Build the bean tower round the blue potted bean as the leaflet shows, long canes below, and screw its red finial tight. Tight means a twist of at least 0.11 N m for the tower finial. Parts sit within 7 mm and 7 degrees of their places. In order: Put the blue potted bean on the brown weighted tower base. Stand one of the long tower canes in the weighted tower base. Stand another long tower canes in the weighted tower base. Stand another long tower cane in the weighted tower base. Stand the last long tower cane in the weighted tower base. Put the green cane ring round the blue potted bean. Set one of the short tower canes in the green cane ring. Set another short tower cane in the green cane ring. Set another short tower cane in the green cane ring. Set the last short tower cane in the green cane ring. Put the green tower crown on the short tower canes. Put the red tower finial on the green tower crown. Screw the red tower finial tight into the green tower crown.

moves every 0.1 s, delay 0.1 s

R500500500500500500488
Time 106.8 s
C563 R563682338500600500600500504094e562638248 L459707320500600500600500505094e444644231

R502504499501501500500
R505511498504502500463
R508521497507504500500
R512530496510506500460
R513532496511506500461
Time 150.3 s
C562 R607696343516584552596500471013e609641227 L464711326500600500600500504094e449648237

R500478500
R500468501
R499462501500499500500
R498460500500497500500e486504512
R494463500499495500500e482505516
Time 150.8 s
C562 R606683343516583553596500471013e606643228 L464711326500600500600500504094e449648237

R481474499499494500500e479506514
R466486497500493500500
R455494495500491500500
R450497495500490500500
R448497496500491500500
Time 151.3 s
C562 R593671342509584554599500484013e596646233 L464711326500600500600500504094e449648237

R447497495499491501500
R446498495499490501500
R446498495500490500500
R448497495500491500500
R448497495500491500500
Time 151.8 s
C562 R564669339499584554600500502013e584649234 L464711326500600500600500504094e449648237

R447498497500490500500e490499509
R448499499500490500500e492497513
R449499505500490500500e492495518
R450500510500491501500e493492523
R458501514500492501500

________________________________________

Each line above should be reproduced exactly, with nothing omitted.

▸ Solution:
Build the bean tower round the blue potted bean as the leaflet shows, long canes below, and screw its red finial tight. Tight means a twist of at least 0.11 N m for the tower finial. Parts sit within 7 mm and 7 degrees of their places. In order: Put the blue potted bean on the brown weighted tower base. Stand one of the long tower canes in the weighted tower base. Stand another long tower canes in the weighted tower base. Stand another long tower cane in the weighted tower base. Stand the last long tower cane in the weighted tower base. Put the green cane ring round the blue potted bean. Set one of the short tower canes in the green cane ring. Set another short tower cane in the green cane ring. Set another short tower cane in the green cane ring. Set the last short tower cane in the green cane ring. Put the green tower crown on the short tower canes. Put the red tower finial on the green tower crown. Screw the red tower finial tight into the green tower crown.

moves every 0.1 s, delay 0.1 s

R500500500500500500488
Time 106.8 s
C563 R563682338500600500600500504094e562638248 L459707320500600500600500505094e444644231

R502504499501501500500
R505511498504502500463
R508521497507504500500
R512530496510506500460
R513532496511506500461
Time 150.3 s
C562 R607696343516584552596500471013e609641227 L464711326500600500600500504094e449648237

R500478500
R500468501
R499462501500499500500
R498460500500497500500e486504512
R494463500499495500500e482505516
Time 150.8 s
C562 R606683343516583553596500471013e606643228 L464711326500600500600500504094e449648237

R481474499499494500500e479506514
R466486497500493500500
R455494495500491500500
R450497495500490500500
R448497496500491500500
Time 151.3 s
C562 R593671342509584554599500484013e596646233 L464711326500600500600500504094e449648237

R447497495499491501500
R446498495499490501500
R446498495500490500500
R448497495500491500500
R448497495500491500500
Time 151.8 s
C562 R564669339499584554600500502013e584649234 L464711326500600500600500504094e449648237

R447498497500490500500e490499509
R448499499500490500500e492497513
R449499505500490500500e492495518
R450500510500491501500e493492523
R458501514500492501500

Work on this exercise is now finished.